STF
deve blindar Moraes de investigação, diz especialista
A
imagem de um Supremo Tribunal Federal (STF) neutro e distante da política já
não se sustenta há muito tempo, na opinião de Ivar Hartmann, doutor em Direito
e professor associado do Insper.
Por
isso, conclui, o tribunal já não tem "nada a perder" com o impacto do
caso Master em sua imagem pública — mesmo que seu Plenário eventualmente decida
por rejeitar que o ministro Alexandre de Moraes seja formalmente investigado
pela Polícia Federal.
Em um
relatório da Polícia Federal (PF) cujo sigilo foi retirado nesta terça-feira
(01/09), Moraes aparece como possível interlocutor do banqueiro Daniel Vorcaro,
dono do Banco Master que está preso.
Nos
diálogos, Vorcaro teria pedido a Moraes que interferisse em seu favor junto ao
diretor da PF, Andrei Rodrigues, e ao procurador-geral da República (PGR),
Paulo Gonet. Também teria discutido antecipadamente uma possível operação da PF
que poderia atingi-lo.
A
retirada do sigilo do relatório da PF foi solicitada pelo ministro André
Mendonça, relator do caso Master no STF.
"Eu
não acho que essa crise pode gerar qualquer perda para o tribunal como
instituição ou para os ministros individualmente. Nem mesmo para ministro
Alexandre de Moraes", avalia Hartmann, que foi coordenador do projeto
Supremo em Números quando era pesquisador da FGV Direito Rio.
"Eu
ainda não vi ministros do Supremo perderem nada em qualquer cenário."
Para o
professor, mesmo em um cenário de vitória de Flávio Bolsonaro na corrida
presidencial, Moraes e outros ministros ainda estariam blindados de
impeachments devido ao "arranjo institucional" que vincula os
interesses de senadores e de integrantes da Corte.
O
ministro André Mendonça pediu que a situação de Moraes seja avaliada pelo
Plenário do STF em uma sessão aberta e "transparente" — onde Hartmann
acredita que o corporativismo vai prevalecer.
"Por
mais que existam fatores aparentemente inéditos aqui, elementos chocantes, eu
continuo muito cético de que o uma maioria do plenário Supremo votaria para
autorizar a abertura de investigação ou formalizar que a investigação já em
curso passe a ser sobre o ministro Alexandre de Moraes", avalia o
professor, que faz pesquisas sobre o STF há mais de dez anos.
>>>>
Confira abaixo os principais trechos da entrevista.

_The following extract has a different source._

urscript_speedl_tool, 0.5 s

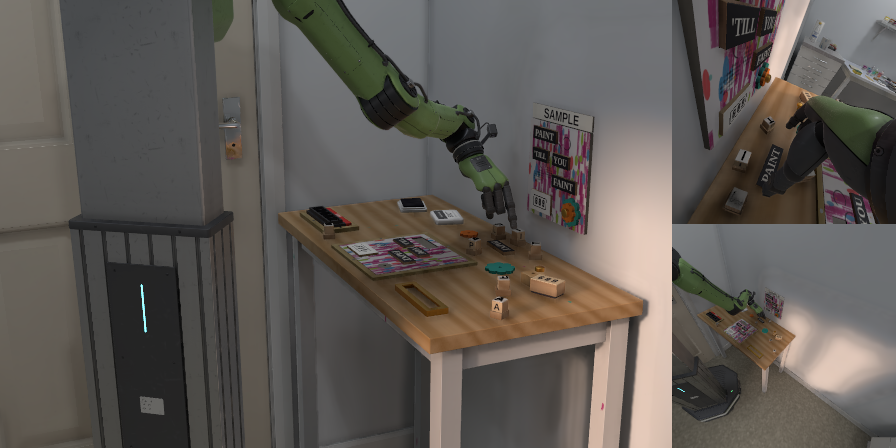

• O ministro André Mendonça retirou o
sigilo do relatório da PF que implica o ministro Alexandre de Moraes, mas ele
não tinha feito isso anteriormente com um outro relatório envolvendo o ministro
Dias Toffoli, também no âmbito do caso Master. Isso revela uma animosidade de
Mendonça em relação a Moraes?
Ivar
Hartmann - Não acho que a remoção do sigilo, isoladamente, é necessariamente um
elemento de animosidade. Dependendo do objetivo do Mendonça, sim, mas ela
poderia ser também o contrário de animosidade.
Ou
seja, poderia ser pior para algumas das pessoas envolvidas que o sigilo não
fosse removido, que o acesso fosse mais difícil e que o sigilo fosse removido
mais na frente, depois que mais coisa está inserida nos autos.
A gente
não sabe o que tem pela frente daqui a duas semanas, daqui a um mês. Quantas
vezes surgiram revelações e aconteceram coisas que pegaram a gente de surpresa,
mas pessoas no alto escalão já tinham aquela informação há mais tempo.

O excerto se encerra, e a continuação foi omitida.